The Austrian university group has given priority to showing her as many methodologies, research teams and work dynamics as possible. This means that she has accompanied researchers to do field work, has been one more in the presentation of results of a scientific meeting, has known the day-to-day life of a department head, has become an audience of an internship session or has known the postdoctoral research of BOKU. Language was never a boundary, because the usual German changed to English when Luciana Jaime shared sessions with colleagues.
The young postdoc from CREAF knew Sigrid Netherer as an author of scientific articles, as she coordinates the research line on scolitid insects at BOKU, although they had not had any contact. Nor did she personally know Martin Schebeck, the other group’s head, who is in charge of the fungal research field. “Sigrid Netherer seemed to me to be a very valuable scientist in her field and welcomed me with open arms. That’s why a mobility stay is a very good opportunity to test the fit in new research groups, because experience tells me that the people you surround yourself with to do science are crucial”.
A burst of ideas
The before and after of the CREAF postdoctoral researcher’s scientific growth is evident when she explains that the two-month stay has helped her to think out of the box. In her case, this has involved innovating when formulating questions, learning working methodologies from scratch, as well as practising live to understand many of the articles she had read. “I have learned a lot about the biological cycle of scolitid insects,” she says, “it has helped me to learn about manipulative experiments in which you can control what happens, to see the inner side of research on the attack of some insects on trees”.
The scientific stay has had an impact on being able to think out of the box: to innovate when formulating questions, to learn working methodologies from scratch and to practice in the live laboratory.

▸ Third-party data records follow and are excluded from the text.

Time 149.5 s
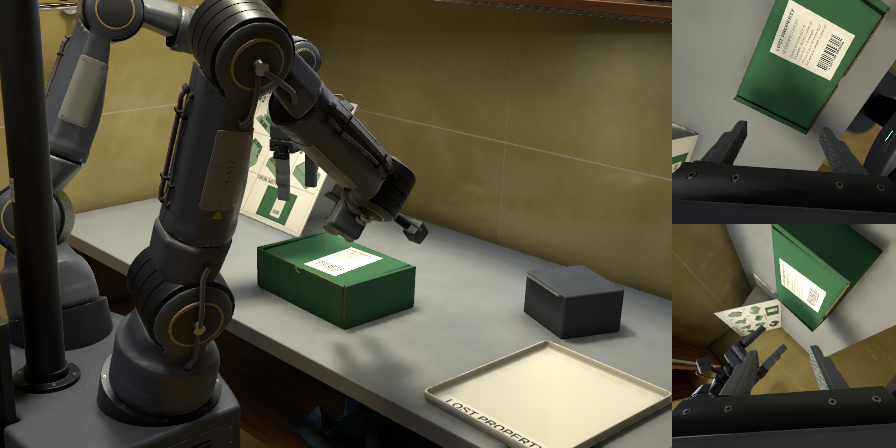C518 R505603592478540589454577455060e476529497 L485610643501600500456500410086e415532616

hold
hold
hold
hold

After all, Luciana Jaime describes the work at the Austrian centre as “a burst of ideas” that she needs to give shape to, to answer questions about the tree’s resistance to attacks by scolitid insects and, for example, about the tree’s chemical reactions to the first attack. “Climate change will get worse,” she says forcefully, “so the sooner we think about how to avoid these insect-related disturbances and adapt, the fewer problems we will have in the future”. In this particular case, the Austrian university is working closely with forest owners’ associations to find solutions linked to forest management.

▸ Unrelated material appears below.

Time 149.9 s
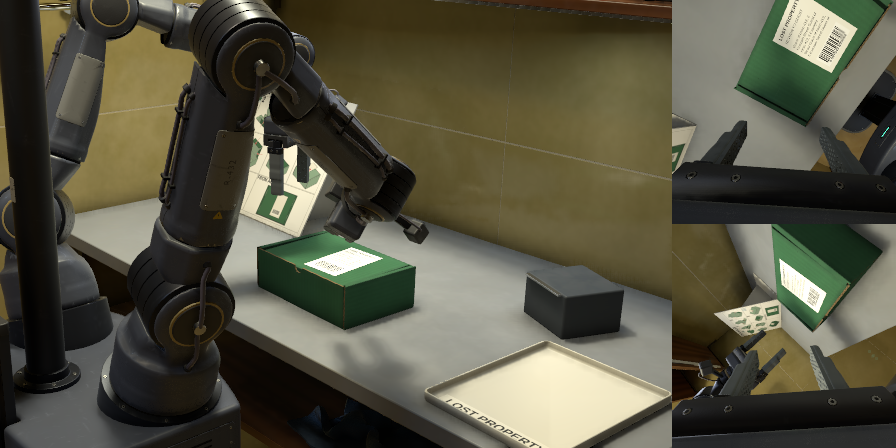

The Austrian forest near Vienna is biologically and geographically far from the Mediterranean and Pyrenean forest studied by CREAF, but complementarity has been a strong point. The researcher admits that the forest regimes and systems between the two locations are very different, that insect pests are a daily occurrence in the Austrian forest where, on the other hand, a fire is an unusual drama. “I think that if I want to continue researching forest pests, Central Europe and the Czech Republic are two good locations,” concludes Luciana Jaime, with the naturalness of someone who has just realised that anything is possible and that it is always infinitely more interesting to think big, as a first choice.